Йорг перегнулся через настоятеля, взял с его стола перо и быстро очинил. Настоятель не дотрагивался до своих письменных принадлежностей с самого дня катастрофы. Йорг размочил слюной пересохшие чернила, окунул в них перо, наладил его и стал быстро записывать: «Когда церковь рухнула, приор послал монахов Узедома знакомиться с жителями острова. Их ожидали многие непонятные…» Но тут чернила и кончились; впрочем, он и не собирался писать собственные «Gesta Monachorum Usedomi». Помыслы его простирались за пределы острова, и посягали они на нечто более возвышенное. Йорг снова открыл ларь с книгами — теми, которые лежали нетронутыми со времен самого первого настоятеля. Библиотеку, основой которой они должны были стать, так и не построили. Приор вынимал их по очереди, стирал с них плесень, осторожно укладывал на пол. Настоятель даже не шелохнулся, когда Йорг, сгибаясь под тяжестью томов, вышел прочь и захлопнул за собой дверь, — он все так же смотрел на море, где черные волны вели игру с белыми лучами лунного света, и ожидал, когда рассвет вернет морю его привычную серость.

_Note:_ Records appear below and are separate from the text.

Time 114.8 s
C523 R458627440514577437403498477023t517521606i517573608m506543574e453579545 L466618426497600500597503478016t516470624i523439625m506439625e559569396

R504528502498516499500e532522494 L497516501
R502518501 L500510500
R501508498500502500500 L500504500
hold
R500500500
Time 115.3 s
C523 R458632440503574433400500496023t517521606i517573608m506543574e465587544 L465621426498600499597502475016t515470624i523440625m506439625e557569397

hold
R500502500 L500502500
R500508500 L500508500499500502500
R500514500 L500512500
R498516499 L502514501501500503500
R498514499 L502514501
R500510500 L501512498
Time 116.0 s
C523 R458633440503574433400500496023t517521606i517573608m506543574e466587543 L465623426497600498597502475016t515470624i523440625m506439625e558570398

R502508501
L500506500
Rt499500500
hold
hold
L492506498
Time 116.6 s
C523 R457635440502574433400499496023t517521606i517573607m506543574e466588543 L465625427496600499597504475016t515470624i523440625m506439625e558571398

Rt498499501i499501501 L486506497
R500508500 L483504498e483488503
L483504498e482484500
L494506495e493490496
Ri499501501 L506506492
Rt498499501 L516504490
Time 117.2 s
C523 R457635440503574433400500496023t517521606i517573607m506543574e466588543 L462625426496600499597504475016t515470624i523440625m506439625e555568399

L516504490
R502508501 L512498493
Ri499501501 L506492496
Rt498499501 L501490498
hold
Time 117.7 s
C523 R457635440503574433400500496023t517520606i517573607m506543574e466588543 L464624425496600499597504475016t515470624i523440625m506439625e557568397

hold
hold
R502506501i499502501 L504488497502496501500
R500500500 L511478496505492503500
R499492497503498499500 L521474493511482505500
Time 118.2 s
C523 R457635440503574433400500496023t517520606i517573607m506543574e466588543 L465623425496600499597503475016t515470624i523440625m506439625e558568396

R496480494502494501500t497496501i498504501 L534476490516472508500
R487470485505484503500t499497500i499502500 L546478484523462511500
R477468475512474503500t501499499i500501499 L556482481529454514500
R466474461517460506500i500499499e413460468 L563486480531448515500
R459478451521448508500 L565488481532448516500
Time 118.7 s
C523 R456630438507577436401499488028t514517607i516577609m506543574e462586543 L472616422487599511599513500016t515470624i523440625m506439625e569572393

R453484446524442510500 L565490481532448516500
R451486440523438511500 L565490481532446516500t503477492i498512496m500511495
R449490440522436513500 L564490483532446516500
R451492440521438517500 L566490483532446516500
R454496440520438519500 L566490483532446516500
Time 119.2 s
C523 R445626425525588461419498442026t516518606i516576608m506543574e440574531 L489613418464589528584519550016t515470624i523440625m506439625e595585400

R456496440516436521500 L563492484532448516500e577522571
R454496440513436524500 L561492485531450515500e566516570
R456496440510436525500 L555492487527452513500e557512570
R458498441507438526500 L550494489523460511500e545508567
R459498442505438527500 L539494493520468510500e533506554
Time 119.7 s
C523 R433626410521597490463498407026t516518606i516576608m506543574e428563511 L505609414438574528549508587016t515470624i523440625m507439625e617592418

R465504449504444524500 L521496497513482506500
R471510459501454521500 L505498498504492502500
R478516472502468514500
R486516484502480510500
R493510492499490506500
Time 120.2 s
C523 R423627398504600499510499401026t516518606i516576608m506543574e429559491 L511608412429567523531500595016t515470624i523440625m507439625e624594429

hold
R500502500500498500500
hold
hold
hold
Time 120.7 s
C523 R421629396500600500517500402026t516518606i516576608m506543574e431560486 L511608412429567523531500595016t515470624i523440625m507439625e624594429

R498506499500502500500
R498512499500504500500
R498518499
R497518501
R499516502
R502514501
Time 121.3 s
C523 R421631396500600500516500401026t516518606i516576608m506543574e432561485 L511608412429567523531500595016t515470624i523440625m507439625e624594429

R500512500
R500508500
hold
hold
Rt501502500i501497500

В последующие недели братьев ожидала новая напасть: ставшие такими привычными походы по острову были почему-то урезаны по времени. А Ульрих Майстер в это время как раз докармливал своих свинок желудями, и брат Вальтер намеревался помочь ему с забоем. Брюггеман рассказал брату Флориану о том, что на дальнем конце острова растут дикие сливы, и отец Флориан собирался привить их к сливам, растущим в монастырском саду, но ходьбы на тот конец было несколько часов, а отец Йорг теперь требовал, чтобы к полудню все монахи возвращались в монастырь. Брат Гундольф пристрастился к рыбной ловле, брат Фолькер вместе со Стенчке разводил пчел. Брат Хайнц-Иоахим наносил на план острова пруды, а брат Иоахим-Хайнц — леса, но теперь со всеми этими занятиями приходилось повременить. Брат Георг тосковал по привычной утренней прогулке — вокруг торфяника, к ферме Хаазе, а братьям Вильфу, Вольфу и Вульфу недоставало их болтовни с женой Ризенкампфа, когда они собирались все вчетвером. И вообще, в результате этих скитаний-блужданий у них появились новые заботы и обязательства. Брата Берндта, например, здоровье Ризенкампфова быка беспокоило куда больше, чем рассохшиеся рамы в дортуаре. Остров и его обитатели вошли в круг их служения и трудов, и вот круг этот сузили, вынуждая монахов снова ограничивать себя заботами о церкви. Братья сами удивились собственному разочарованию и опять почувствовали обиду на приора, который укрылся за стенами своей кельи, где проводил и дни и ночи. Брату Хансу-Юргену, приносившему Йоргу еду, тот велел оставлять все под дверью. А из-под двери до самого рассвета сочился желтоватый свет сальных свечей — приор сидел там в полном одиночестве, недостижимый, загадочный, недоступный для их вопросов. Впрочем, они даже не могли сообразить, о чем его следует спрашивать.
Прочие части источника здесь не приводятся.